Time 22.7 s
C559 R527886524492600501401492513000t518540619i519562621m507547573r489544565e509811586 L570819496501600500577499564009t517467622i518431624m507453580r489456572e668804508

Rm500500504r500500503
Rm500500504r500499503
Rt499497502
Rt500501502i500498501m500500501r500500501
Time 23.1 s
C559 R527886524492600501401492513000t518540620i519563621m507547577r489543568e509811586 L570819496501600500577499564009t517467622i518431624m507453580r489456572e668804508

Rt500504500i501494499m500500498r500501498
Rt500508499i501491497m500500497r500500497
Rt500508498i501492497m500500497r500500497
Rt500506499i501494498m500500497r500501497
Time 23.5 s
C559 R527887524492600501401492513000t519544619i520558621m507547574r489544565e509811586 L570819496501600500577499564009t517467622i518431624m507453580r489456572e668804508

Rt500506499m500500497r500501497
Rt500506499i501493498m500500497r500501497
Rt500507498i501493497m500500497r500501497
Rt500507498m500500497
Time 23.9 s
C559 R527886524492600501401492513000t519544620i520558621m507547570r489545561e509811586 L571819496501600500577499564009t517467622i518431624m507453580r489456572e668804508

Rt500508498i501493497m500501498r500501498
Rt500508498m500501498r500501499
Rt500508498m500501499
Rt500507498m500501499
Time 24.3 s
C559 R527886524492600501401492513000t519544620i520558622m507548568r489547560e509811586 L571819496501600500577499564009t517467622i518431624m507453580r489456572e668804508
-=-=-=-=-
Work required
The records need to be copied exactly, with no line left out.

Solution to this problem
Time 22.7 s
C559 R527886524492600501401492513000t518540619i519562621m507547573r489544565e509811586 L570819496501600500577499564009t517467622i518431624m507453580r489456572e668804508

Rm500500504r500500503
Rm500500504r500499503
Rt499497502
Rt500501502i500498501m500500501r500500501
Time 23.1 s
C559 R527886524492600501401492513000t518540620i519563621m507547577r489543568e509811586 L570819496501600500577499564009t517467622i518431624m507453580r489456572e668804508

Rt500504500i501494499m500500498r500501498
Rt500508499i501491497m500500497r500500497
Rt500508498i501492497m500500497r500500497
Rt500506499i501494498m500500497r500501497
Time 23.5 s
C559 R527887524492600501401492513000t519544619i520558621m507547574r489544565e509811586 L570819496501600500577499564009t517467622i518431624m507453580r489456572e668804508

Rt500506499m500500497r500501497
Rt500506499i501493498m500500497r500501497
Rt500507498i501493497m500500497r500501497
Rt500507498m500500497
Time 23.9 s
C559 R527886524492600501401492513000t519544620i520558621m507547570r489545561e509811586 L571819496501600500577499564009t517467622i518431624m507453580r489456572e668804508

Rt500508498i501493497m500501498r500501498
Rt500508498m500501498r500501499
Rt500508498m500501499
Rt500507498m500501499
Time 24.3 s
C559 R527886524492600501401492513000t519544620i520558622m507548568r489547560e509811586 L571819496501600500577499564009t517467622i518431624m507453580r489456572e668804508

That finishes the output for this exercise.